友達に馴染めず、いつも家の中で遊んでいた私に、
あの素晴らしい夜空を教えてくれた・・・

わたしが星空を好きになった、あの冬の日のことを、
ふと 思い出した・・・

 ・・・・・・

わたしの田舎。北海道の足寄町
お正月や夏休みには帰っていたものの、その時は何故か小学校を休んでまで行った。
幼心にも「変だな」とは思ったものの、大好きなおばあちゃんに会えるので、気にとめなかった。

家に着いたとき、おばあちゃんは寝ていた。
でも、わたし達に気が付くと、起き上がって

「・・もう、そんな心配することないよ。少し疲れただけさ。アハハ
 でも、あたしもトシだねぇ・・こんな事で寝込んじまって・・みっともない。」

心配して見ているわたしにも

「かよちゃんにも心配掛けちゃったね。ゴメンネ。」

と笑いながら話しかけてくれた。
優しいおばあちゃんの笑顔を見て、わたしもホッとした。

その夜、夕食も終わった頃のこと

「かよちゃん、ちょっと散歩にでも行こうか」

と、おばあちゃんが誘ってきてくれた。
お父さんや、伯父さん達が止めたものの、「大丈夫大丈夫」と言って家を出てきてしまった。
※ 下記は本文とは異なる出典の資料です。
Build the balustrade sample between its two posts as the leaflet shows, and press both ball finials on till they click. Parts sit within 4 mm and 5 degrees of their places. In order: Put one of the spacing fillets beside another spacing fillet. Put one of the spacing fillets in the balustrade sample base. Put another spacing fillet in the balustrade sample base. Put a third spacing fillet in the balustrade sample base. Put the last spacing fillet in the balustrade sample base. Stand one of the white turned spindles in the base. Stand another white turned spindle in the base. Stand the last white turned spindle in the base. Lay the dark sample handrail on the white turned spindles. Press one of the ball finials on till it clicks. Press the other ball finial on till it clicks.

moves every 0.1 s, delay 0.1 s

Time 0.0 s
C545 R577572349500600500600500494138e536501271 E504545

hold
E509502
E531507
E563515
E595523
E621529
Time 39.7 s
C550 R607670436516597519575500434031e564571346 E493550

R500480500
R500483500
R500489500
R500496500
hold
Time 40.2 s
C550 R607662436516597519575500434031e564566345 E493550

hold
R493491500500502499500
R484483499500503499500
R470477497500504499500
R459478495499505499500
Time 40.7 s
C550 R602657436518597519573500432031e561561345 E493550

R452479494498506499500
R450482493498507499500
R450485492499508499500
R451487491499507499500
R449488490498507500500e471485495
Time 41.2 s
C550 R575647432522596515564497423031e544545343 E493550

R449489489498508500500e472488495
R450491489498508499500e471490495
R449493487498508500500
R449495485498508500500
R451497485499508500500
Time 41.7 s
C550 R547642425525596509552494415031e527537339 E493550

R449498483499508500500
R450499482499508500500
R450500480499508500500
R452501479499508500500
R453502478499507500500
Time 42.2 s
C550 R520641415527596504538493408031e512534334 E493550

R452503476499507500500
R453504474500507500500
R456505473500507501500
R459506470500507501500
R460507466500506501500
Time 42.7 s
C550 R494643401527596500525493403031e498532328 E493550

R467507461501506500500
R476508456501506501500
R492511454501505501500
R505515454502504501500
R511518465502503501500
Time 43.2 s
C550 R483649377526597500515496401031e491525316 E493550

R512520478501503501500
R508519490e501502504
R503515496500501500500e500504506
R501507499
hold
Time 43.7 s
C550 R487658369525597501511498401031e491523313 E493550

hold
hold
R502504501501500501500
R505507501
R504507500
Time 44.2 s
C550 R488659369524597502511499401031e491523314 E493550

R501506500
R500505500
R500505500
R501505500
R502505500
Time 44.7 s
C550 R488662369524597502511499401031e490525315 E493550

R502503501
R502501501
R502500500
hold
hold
197 名前:冬の星座 2/2 投稿日:2004/02/24(火) 19:29 ID:???
田舎町にある農家で、お隣は1km程離れている為、
おばあちゃんの家を出ると、途端、辺りは真っ暗闇になる。

「・・・お、おばあちゃーん、コワイよぉー」

べそを掻き出したわたしに、おばあちゃんは一言。

「かよちゃん、お空を見てごらん。」

涙目をこすり、上を向いたわたしに飛び込んできたものは・・・

「・・・・・・・すごーい・・たくさんのお星さまだ・・・」

何千、何万の数の星・・・流れ星や天の川まで見えた。
それは、都会では忘れられてしまった・・・ほんとうの「星空」だった。

「たくさん、たーくさんお星様が見えるだろ」
「うん、いっぱい、いっぱい見える。」

暫く星空に見とれていたわたしに、おばあちゃんが語りかけた・・・

「かよちゃん・・・おばあちゃんはね、もうすぐあのお星様になるんだよ。」
「えっ・・・ヤダ、おばあちゃんがあんな遠くに行っちゃうなんて、わたしイヤ!」
「ごめん、ごめんね・・・でも、先にお星様になったおじいさんが寂しがるから
 そろそろ行ってあげないと、かわいそうだろ?」
「・・・そうなの?」
「うん・・・でも、おばあちゃんはかよちゃんの事、いつもお空の上から
 見守っているから・・居なくなってしまっても悲しまないで欲しいんだ。
 ・・・それで、時々でいいから・・
 お空を見て、おばあちゃんの事を思い出して欲しいんだ・・・これは、2人だけの約束。」

暗くて良くは見えなかったけれど、きっと、優しい顔をしているだろう
おばあちゃんに向かって

「うん、わかった。わたし毎日お空を見る。
 だから、おばあちゃんもわたしの事見ていてね。絶対だよ。」

「「ゆーびきーりげんまん、うそついたらはりせんぼんのーます。」」

温かい、二人の指と指が触れ合う・・・


それから3日目の朝、おばあちゃんはお星様になった。
でも、わたしは泣かなかった。おばあちゃんと約束したから・・・

・・・そして、わたしは星空が大好きになった。・・・

 ・・・・・・

「・・・ちゃん・・・かよちゃんってばぁ!」
「えっ、なに? どれみちゃん」
「何じゃないよ、さっきからあたしの話聞いてないし、ぼーっとしてるし・・・
 さては・・・好きなコが出来たとかぁ?!」
「う〜ん・・・そうかも。」
「えええええ、うそ、ホントにぃ・・誰、誰、誰さぁ??」

星が瞬き始めた、冬の夜空の下 ふたりの少女は歩いてゆく。


・・・いろいろあったけれど、わたしは今日も元気です。